HPIPM, which stands for High-Performance Interior Point Method, is a library providing a collection of quadratic programs (QP) and routines to manage them.
Aim of the library is to provide both stand-alone IPM solvers for the QPs and the building blocks for more complex optimization algorithms.

At the moment, three QPs types are provided: dense QPs, optimal control problem (OCP) QPs, and tree-structured OCP QPs.
These QPs are defined using C structures.
HPIPM provides routines to manage the QPs, and to convert between them.

HPIPM is written entirely in C, and it builds on top of BLASFEO~\cite{Frison2018}, that provides high-performance implementations of basic linear algebra (LA) routines, optimized for matrices of moderate size (as common in embedded optimization).

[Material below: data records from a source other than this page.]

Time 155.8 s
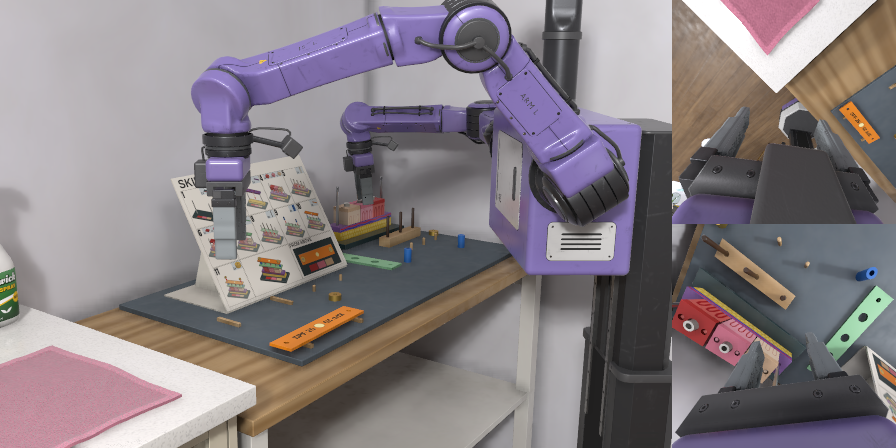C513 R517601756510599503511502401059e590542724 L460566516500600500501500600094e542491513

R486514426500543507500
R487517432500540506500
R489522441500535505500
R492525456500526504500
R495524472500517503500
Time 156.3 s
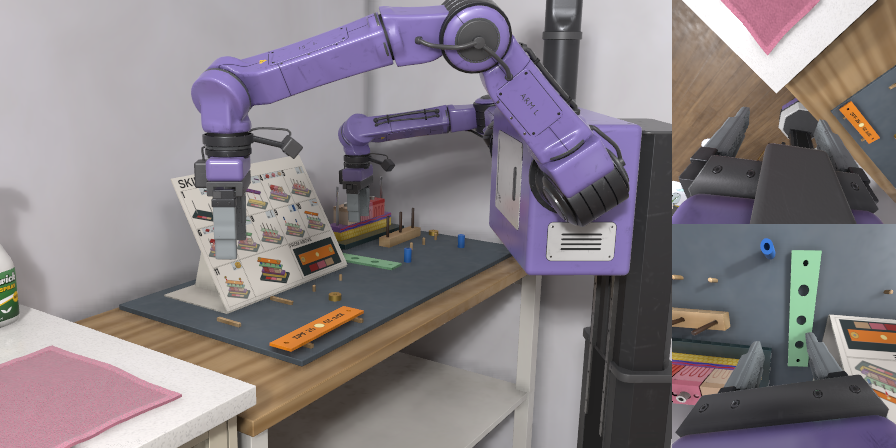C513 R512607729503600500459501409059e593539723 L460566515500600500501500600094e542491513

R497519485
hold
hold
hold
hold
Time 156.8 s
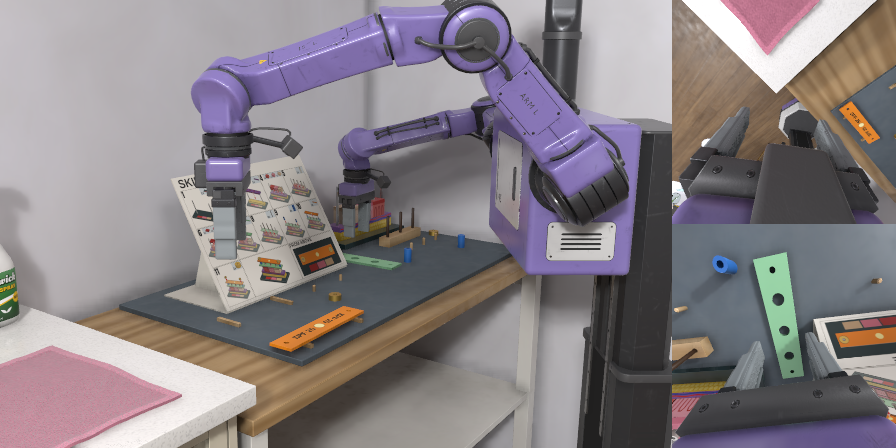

%%%%%%%%%%%%%%%%%%%%%%%%%%%%%%%%
\chapter{Dense QP}
%%%%%%%%%%%%%%%%%%%%%%%%%%%%%%%%

The dense QP is a QP in the form
\begin{align*}
\min_{v,s} & \quad \frac 1 2 \begin{bmatrix} v \\ 1 \end{bmatrix}^T \begin{bmatrix} H & g \\ g^T & 0 \end{bmatrix} \begin{bmatrix} v \\ 1 \end{bmatrix} + \frac 1 2 \begin{bmatrix} s^l \\ s^u \\ 1 \end{bmatrix}^T \begin{bmatrix} Z^l & 0 & z^l \\ 0 & Z^u & z^u \\ (z^l)^T & (z^u)^T & 0 \end{bmatrix} \begin{bmatrix} s^l \\ s^u \\ 1 \end{bmatrix} \\
\text{s.t.} & \quad A v = b, \\
& \quad \begin{bmatrix} \underline v \\ \underline d \end{bmatrix} \leq \begin{bmatrix} J_{b,v} \\ C \end{bmatrix} v + \begin{bmatrix} J_{s,v} \\ J_{s,g} \end{bmatrix} s^l, \\
& \quad \begin{bmatrix} J_{b,v} \\ C \end{bmatrix} v - \begin{bmatrix} J_{s,v} \\ J_{s,g} \end{bmatrix} s^u \leq \begin{bmatrix} \overline v \\ \overline d \end{bmatrix}, \\
& \quad s^l\geq \underline s^l, \\
& \quad s^u\geq \underline s^u,
\end{align*}
where $v$ are the primal variables, $s^l$ ($s^u$) are the slack variables of the soft lower (upper) constraints.
The matrices $J_{\dots}$ are made of rows from identity matrices.
Furthermore, note that the constraint matrix with respect to $v$ is the same for the upper and the lower constraints.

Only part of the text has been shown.